Re: [Snowball-discuss] two results

From: Richard Boulton (richard@tartarus.org)
Date: Mon Oct 06 2003 - 12:50:02 BST


Boštjan Jerko wrote:
> Is it possible to get two stems for one word?
> In Slovene there is a possibility to stem word (e.g. "zelodec) in two ways ("zelodc, "zelod"c).

No, all current stemming algorithms return one stemmed version of each
input word.

I'm not sure what it would mean to have two possible stemmed forms -
stemming is a normalising process, used to determine if differing
versions of a word share a common root.

Why do you think having multiple stemmed forms might be neccessary?

My thought is that a possible situation where this might be useful would
be as follows:

We have two stemmed words, "A" and "B", with quite distinct meanings.
There exists at least one word "A_" which should stem to "A".
There exists at least one word "B_" which should stem to "B".

However, there is a word "X" which can have two different meanings.
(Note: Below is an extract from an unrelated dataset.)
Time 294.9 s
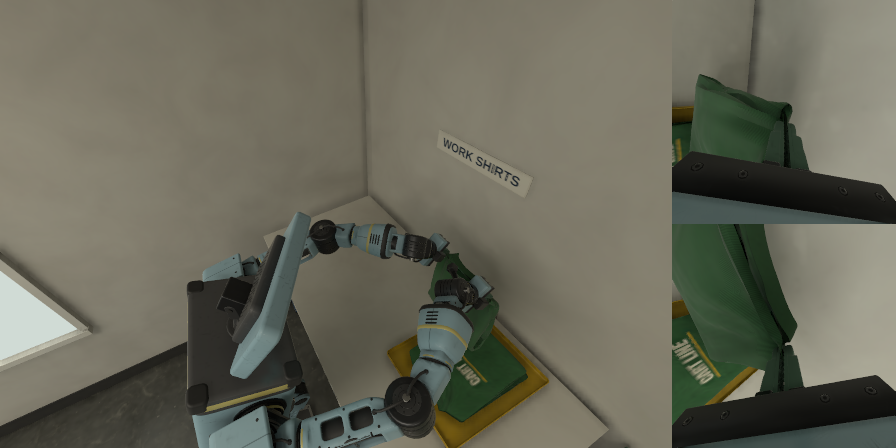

One
of those meanings is a form of "A", the other is a form of "B". In
order to reflect this, without tying "A" and "B" together, "X" should
stem to both "A" and "B".

Is this the situation you have?

I don't know of any concrete examples of this situation, (Martin may be
able to give one), but the way I would expect it to be solved is to
choose which stemmed form is more frequently the correct stemmed form of
"X", and to use that always. Alternatively, if neither form is
significantly more frequent, "X" could be left in an unstemmed form.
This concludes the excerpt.